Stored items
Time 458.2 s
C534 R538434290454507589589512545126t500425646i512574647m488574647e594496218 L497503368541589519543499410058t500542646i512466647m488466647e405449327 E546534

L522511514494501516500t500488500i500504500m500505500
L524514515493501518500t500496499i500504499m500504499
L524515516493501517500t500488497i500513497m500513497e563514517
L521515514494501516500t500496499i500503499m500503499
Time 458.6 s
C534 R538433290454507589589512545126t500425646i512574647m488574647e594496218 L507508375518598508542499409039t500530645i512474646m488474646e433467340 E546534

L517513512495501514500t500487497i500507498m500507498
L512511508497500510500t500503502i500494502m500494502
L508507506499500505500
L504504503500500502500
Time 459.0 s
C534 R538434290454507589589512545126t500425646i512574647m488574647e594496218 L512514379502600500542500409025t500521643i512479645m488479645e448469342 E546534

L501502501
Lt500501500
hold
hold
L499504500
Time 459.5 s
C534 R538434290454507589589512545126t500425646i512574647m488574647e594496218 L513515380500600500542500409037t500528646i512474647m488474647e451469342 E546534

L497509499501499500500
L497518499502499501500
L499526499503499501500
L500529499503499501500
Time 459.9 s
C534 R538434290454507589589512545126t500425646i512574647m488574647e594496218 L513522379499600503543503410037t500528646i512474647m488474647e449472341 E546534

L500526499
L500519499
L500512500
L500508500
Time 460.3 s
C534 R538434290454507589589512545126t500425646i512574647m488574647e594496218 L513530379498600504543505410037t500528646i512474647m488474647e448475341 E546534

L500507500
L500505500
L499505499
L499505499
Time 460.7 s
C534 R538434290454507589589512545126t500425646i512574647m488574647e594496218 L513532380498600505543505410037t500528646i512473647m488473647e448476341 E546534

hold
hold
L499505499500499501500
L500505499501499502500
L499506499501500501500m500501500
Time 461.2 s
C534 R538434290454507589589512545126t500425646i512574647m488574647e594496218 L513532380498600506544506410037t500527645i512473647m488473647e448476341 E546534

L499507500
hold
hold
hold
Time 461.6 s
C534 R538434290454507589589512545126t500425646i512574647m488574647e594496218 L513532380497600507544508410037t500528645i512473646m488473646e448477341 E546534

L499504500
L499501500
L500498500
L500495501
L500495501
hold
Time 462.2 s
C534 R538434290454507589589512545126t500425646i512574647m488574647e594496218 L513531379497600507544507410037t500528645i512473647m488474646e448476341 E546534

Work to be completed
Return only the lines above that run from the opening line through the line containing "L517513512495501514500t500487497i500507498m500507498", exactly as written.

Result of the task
Time 458.2 s
C534 R538434290454507589589512545126t500425646i512574647m488574647e594496218 L497503368541589519543499410058t500542646i512466647m488466647e405449327 E546534

L522511514494501516500t500488500i500504500m500505500
L524514515493501518500t500496499i500504499m500504499
L524515516493501517500t500488497i500513497m500513497e563514517
L521515514494501516500t500496499i500503499m500503499
Time 458.6 s
C534 R538433290454507589589512545126t500425646i512574647m488574647e594496218 L507508375518598508542499409039t500530645i512474646m488474646e433467340 E546534

L517513512495501514500t500487497i500507498m500507498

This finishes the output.